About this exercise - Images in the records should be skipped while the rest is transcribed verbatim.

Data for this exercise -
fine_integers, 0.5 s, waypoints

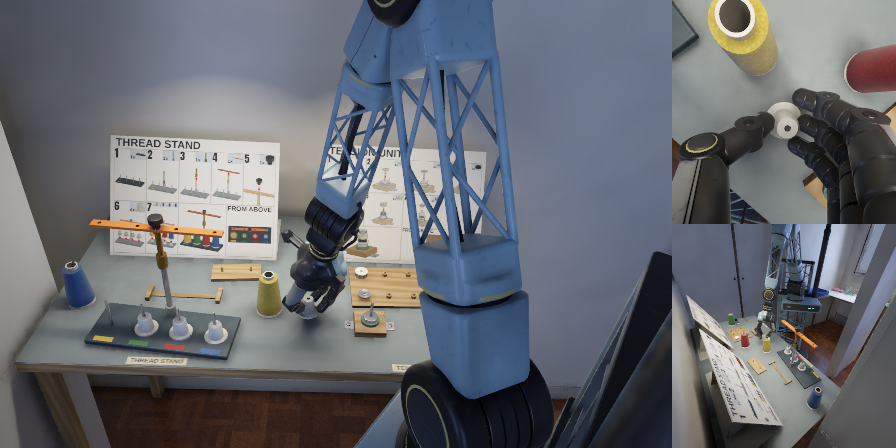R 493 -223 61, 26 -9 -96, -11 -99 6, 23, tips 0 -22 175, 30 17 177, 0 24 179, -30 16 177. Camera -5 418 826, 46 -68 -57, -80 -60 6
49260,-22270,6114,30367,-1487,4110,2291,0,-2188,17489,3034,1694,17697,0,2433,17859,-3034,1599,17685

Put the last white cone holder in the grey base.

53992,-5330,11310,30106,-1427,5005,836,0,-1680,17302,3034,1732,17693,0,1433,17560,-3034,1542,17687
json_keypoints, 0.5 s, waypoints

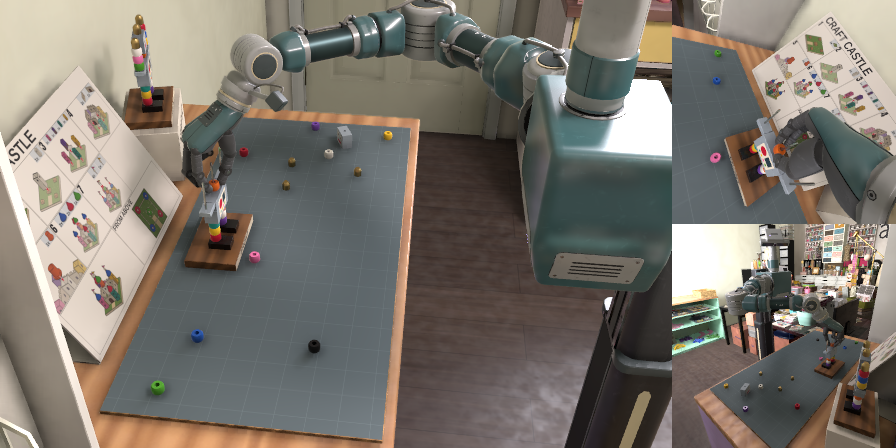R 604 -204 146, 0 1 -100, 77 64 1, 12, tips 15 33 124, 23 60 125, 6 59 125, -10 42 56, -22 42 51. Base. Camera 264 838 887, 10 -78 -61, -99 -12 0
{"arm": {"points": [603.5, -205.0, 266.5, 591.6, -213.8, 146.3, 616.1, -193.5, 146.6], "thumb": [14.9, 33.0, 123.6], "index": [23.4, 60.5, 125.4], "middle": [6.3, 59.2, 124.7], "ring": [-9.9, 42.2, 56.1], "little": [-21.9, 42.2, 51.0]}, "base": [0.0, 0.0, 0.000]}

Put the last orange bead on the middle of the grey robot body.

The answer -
fine_integers, 0.5 s, waypoints

R 493 -223 61, 26 -9 -96, -11 -99 6, 23, tips 0 -22 175, 30 17 177, 0 24 179, -30 16 177. Camera -5 418 826, 46 -68 -57, -80 -60 6
49260,-22270,6114,30367,-1487,4110,2291,0,-2188,17489,3034,1694,17697,0,2433,17859,-3034,1599,17685

Put the last white cone holder in the grey base.

53992,-5330,11310,30106,-1427,5005,836,0,-1680,17302,3034,1732,17693,0,1433,17560,-3034,1542,17687
json_keypoints, 0.5 s, waypoints

R 604 -204 146, 0 1 -100, 77 64 1, 12, tips 15 33 124, 23 60 125, 6 59 125, -10 42 56, -22 42 51. Base. Camera 264 838 887, 10 -78 -61, -99 -12 0
{"arm": {"points": [603.5, -205.0, 266.5, 591.6, -213.8, 146.3, 616.1, -193.5, 146.6], "thumb": [14.9, 33.0, 123.6], "index": [23.4, 60.5, 125.4], "middle": [6.3, 59.2, 124.7], "ring": [-9.9, 42.2, 56.1], "little": [-21.9, 42.2, 51.0]}, "base": [0.0, 0.0, 0.000]}

Put the last orange bead on the middle of the grey robot body.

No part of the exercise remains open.